第十四話
化けの皮が剥がれて、SNSで責め立てられた日から既に数十日経ったが、ルーカスは未だにタブレット端末から目を離さずにいた。
発信されている情報はルーカスへの至極真っ当な批判や心無い悪口ばかり。すっかり地球という枠を超えて、全宇宙へと悪評は広がってしまっていた。
かつてあった褒め称える言葉など、今は一つも存在していない。
丸まっているルーカスの背中に、デフォルトは憐憫の眼差しを送った。きっと誰からもちやほやされていた頃を思い出しているのだろうと。
「ルーカス様……。もう諦めになったほうがいいですよ。ルーカス様がお調子に乗り、そこから反感を買ったのは事実ですが、元々はAIによって作られた偽の人格のようなものです。ルーカス様がすべての責任を感じることはないんです」
デフォルトは慰めるように、ルーカスの背中を触手で叩きながら続けた。
「理想像が崩れると、嫌悪感を抱いたり批判をしたくなるのは、知的生命体なら当たり前のことなんです。理想像というのはストレスフリーの存在ですから、崩れるとストレスが剥き出しになってしまうのです。ですが、ストレスの多くは一過性のものです。時が経てば、今ルーカス様を批判している人の殆どは、一連の騒動のことなど忘れてしまっていますよ」
デフォルトが笑いかけて言うと、ルーカスが眉間にしわを寄せて振り返った。
「さっきからうるさいぞ、タコランパ。人にストレスを与えられたら烈火の如く怒り狂うのに、自分が他人にストレスを与えることをなんとも思わないバカに、私が影響されると思っているのかね?」
「えぇ……まぁ、その口ぶりだと……気にしているのかと思っています……」
「私を誰だと思っているんだ? 宇宙に名を轟かせたルーカスだぞ」
そう言ったルーカスの表情は実に晴れ晴れしており、デフォルトが心配するように失意の底に落ちるような状態ではなかった。

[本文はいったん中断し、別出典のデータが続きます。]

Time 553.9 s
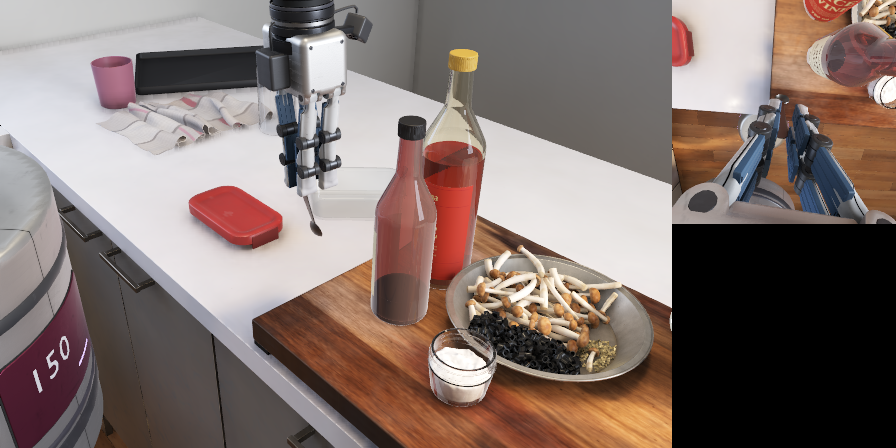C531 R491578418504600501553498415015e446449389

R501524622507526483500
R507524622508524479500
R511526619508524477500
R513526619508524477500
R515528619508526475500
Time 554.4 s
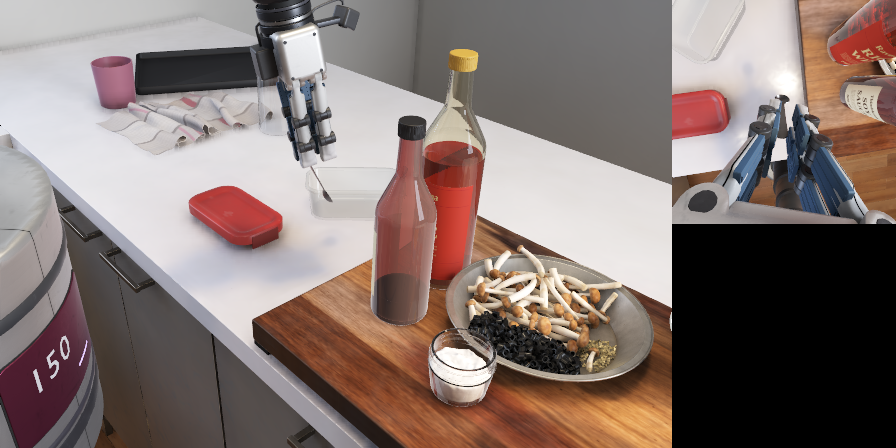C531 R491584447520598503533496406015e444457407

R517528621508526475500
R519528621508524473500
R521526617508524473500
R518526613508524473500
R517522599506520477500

では、ルーカスは何を見ているのだろうと、タブレット端末の画面を覗き込もうとしたデフォルトだが、「全部完了だ」とラバドーラが部屋に入ってきたので、視線はラバドーラに向いた。
「なにかしていたんですか? 見たところ……なにも変化はありませんが」
デフォルトはメンテナンスか改造のどちらかをしたのだろうと思ったが、ラバドーラの姿は今まで通り白いマネキンのようなままだ。特別キレイにボディを拭き上げた様子もなく、わざわざ完了の報告をした理由がわからなかった。
「変化はあるだろ。見てみろ、さっそく暴れてる」
ラバドーラはタブレット端末の画面を見ろと、デフォルトの頭をひねった。
しかし、ルーカスが夢中で画面にかぶりつくように顔を近づけて見ているせいで、デフォルトには彼の後頭部しか見えなかった。
ラバドーラが立体映像に切り替えると、そこには白熱した暴言だらけの議論が流れていた。
あまりに汚い言葉たちに「これは……」と、デフォルトは不快に顔を歪めた。しかし、そこにはルーカスの名前がないことに気が付いた。
Dドライブに登録しているSNS活用者達は、ルーカスという固有名詞が一斉に脳の中から消されたかのように名前を出すことはなくなっていた。
議論の内容といえば、答えを出すような必要がないどうでもいいことばかなのだが、どれだけ自分の意見が正しいのかの押し付け合いが始まっている。
「いいぞ!」とルーカスは拍手をしながら、流れる無数の情報を見ていた。
デフォルトは「なにかしたんですか?」とラバドーラに聞くが、返事はなかった。「……なにかしたんですね」
「そう怒るな。そうだな……強いて言うなら……ルーカスの仕返しをしてやったくらいだ」
「ラバドーラ様が? ルーカス様の仇討ちをなさったと? ……ありえないです」
「だが、実際にルーカスは喜んでいるぞ」
ラバドーラは、SNS上の醜い争いをまるで名作コメディー映画でも見ているかのように大笑いしているルーカスを指した。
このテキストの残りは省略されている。